The change will force satellite service providers, whose long-term bandwidth commitments have been costly during the Covid pandemic, to adapt. They now are changing the line of separation between what they do and what satellite operators do.

“In Covid we saw how fragile the service providers have been,” Fromont said. “Look at all the restructuring that happened. We acquired Gogo for a reason: They were fragile. Others may be impacted by redrawing the line between what is a service and what is providing network capacity. That is going to have a lasting impact and I think it’s healthy.”

Hispasat Chief Technology Officer Antonio Abad said the long debate in the satellite industry over how to accommodate itself to the dominant terrestrial networks is now being answered with software-defined satellites.

“This will accelerate integration into this IP world,” Abad said. “We are a very small portion of the terrestrial infrastructure. The role of the satellite is to provide connectivity in a seamless manner with the other 99% of connectivity providers, who are terrestrial.”

One temporary headwind: the current satellite ground networks. They will need to be redesigned to match the agility of the software-defined satellites and this will be costly.

“In the past, the ground segment was a small percentage of the total capex,” Abad said. “Now, in connectivity programs, it’s the third expense after the satellite and the launcher.”

Daughtridge said a software-defined satellite’s payload can be updated every five or 10 minutes to move with changing service-delivery circumstances, and the ground network needs to move that quickly too.

“Having a satellite that can update every five minutes is great, and having a ground system that can deploy services on the fly is great, but if you’re planning process takes three hours, it limits the value.

“If your planning cycle is every 10 minutes, you can optimize on weather and stop optimizing around interference and things like that,” Daughtridge said. “It’s pretty easy to know what the weather is going to be every 10 minutes. You can apply power and bandwidth where needed.”

Fromont said moving to software-defined satellites will not necessarily increase or decrease demand for GEO-orbit satellites.
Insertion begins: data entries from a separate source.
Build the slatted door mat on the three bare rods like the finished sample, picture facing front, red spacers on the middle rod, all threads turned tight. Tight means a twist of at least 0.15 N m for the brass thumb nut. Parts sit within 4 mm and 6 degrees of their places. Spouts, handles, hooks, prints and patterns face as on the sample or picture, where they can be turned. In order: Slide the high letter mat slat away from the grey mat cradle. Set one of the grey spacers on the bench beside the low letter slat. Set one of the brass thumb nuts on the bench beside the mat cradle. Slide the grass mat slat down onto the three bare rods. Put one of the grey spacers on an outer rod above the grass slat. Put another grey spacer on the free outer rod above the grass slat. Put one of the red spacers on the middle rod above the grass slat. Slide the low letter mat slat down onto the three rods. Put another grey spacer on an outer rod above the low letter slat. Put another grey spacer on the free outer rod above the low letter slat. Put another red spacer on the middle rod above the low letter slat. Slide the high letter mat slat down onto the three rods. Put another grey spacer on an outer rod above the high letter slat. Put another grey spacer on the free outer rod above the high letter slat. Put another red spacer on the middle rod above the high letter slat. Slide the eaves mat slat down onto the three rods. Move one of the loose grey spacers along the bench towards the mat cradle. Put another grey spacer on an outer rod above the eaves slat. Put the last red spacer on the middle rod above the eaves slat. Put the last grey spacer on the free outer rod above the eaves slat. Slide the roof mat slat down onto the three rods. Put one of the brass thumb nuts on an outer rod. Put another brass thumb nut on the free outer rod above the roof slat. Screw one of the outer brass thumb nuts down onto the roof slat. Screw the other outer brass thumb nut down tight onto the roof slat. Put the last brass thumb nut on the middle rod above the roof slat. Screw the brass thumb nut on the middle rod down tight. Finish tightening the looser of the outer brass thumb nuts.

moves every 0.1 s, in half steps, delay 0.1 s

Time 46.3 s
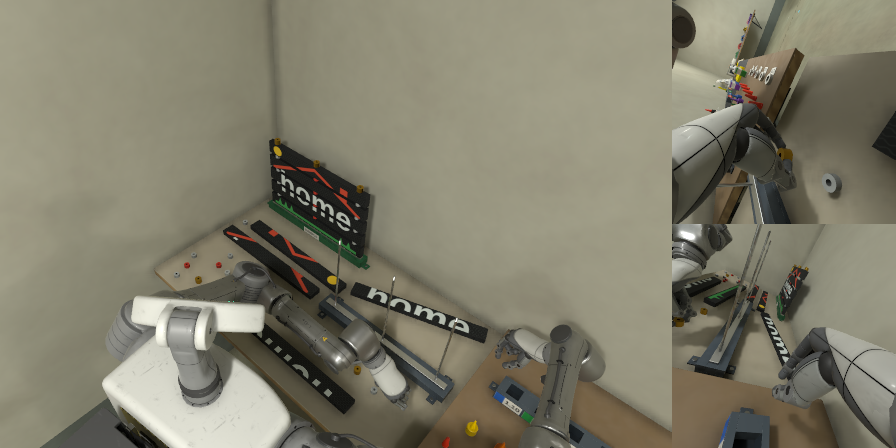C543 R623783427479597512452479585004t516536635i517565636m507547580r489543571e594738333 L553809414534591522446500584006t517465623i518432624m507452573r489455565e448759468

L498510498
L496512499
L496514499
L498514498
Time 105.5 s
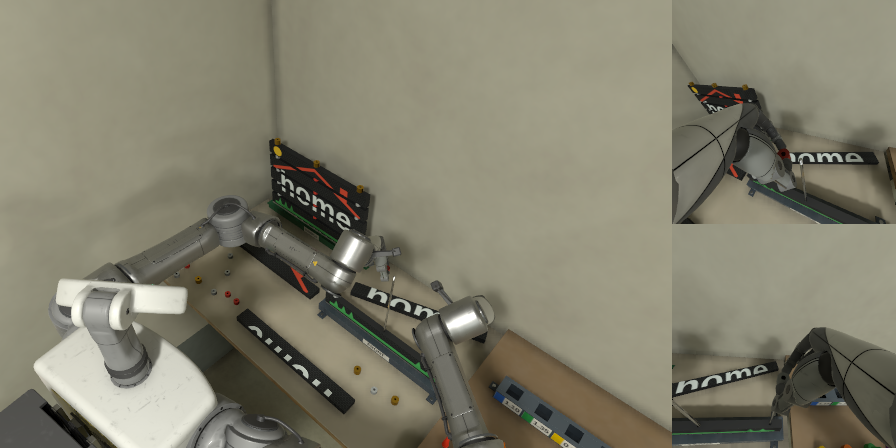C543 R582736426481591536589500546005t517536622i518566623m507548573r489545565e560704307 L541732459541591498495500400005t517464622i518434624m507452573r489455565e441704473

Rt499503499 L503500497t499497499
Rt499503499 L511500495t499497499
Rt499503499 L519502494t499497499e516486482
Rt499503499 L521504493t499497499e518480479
He said he could imagine a time when satellite fleet operators share these satellites’ resources and focus their competition on differentiated services.

Fromont acknowledge that there will be some costs to satellites becoming standardized equipment. But the capex saving and flexibility and future-proofing is worth it.
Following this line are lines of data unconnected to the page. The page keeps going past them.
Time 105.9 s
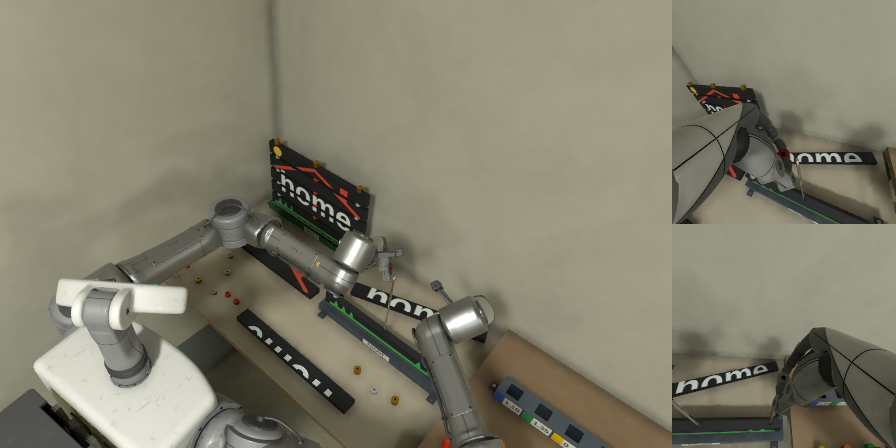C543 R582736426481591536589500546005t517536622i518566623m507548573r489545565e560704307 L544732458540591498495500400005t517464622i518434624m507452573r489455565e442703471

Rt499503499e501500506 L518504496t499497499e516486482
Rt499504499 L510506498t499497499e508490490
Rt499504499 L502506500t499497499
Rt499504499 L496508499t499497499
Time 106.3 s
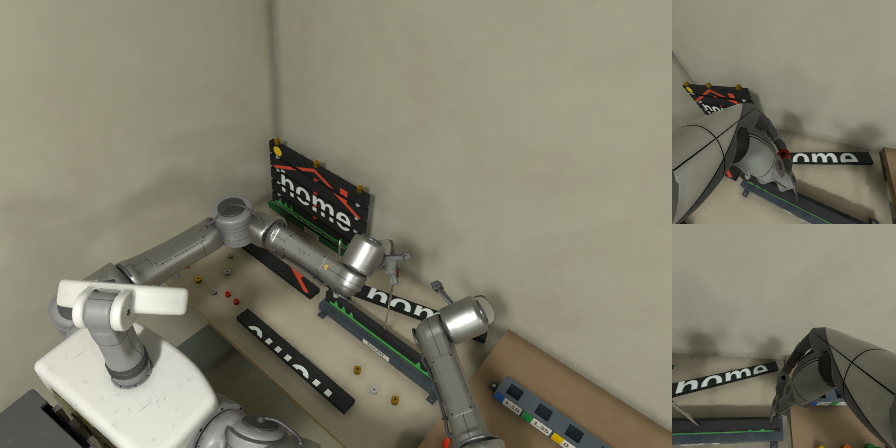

Fromont and Abad agreed that this type of GEO-orbit satellite is every bit as efficient, when measured in cost per bits, as any of the low-orbit broadband constellations entering the market now.

The panelists did not address whether the future satellite industry, as they described it, would not need far fewer satellite manufacturers than are in the market today.
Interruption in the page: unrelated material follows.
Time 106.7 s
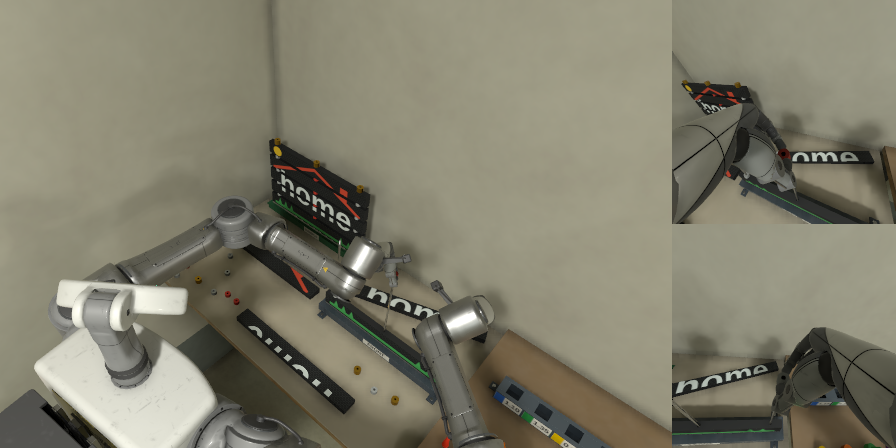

Abad said satellite builders could store standard-design software-defined satellites in inventory, allowing an operator to make an order and see it in orbit in months, not years.

“At the end of the day they are going to keep building the same satellite,” Abad said. He said the challenge of making different manufacturers’ spacecraft fully compatible in a network could be handled by third-party ground segment providers that will control the payloads.

You’re going to need to abstract the satellite uniqueness from the different manufacturers away to dive operational efficiency, just as has happened in C2 and other systems in the past,” Daughtridge said.

Wouldn’t it be simpler and less costly for satellite operators to settle on two or three manufacturers?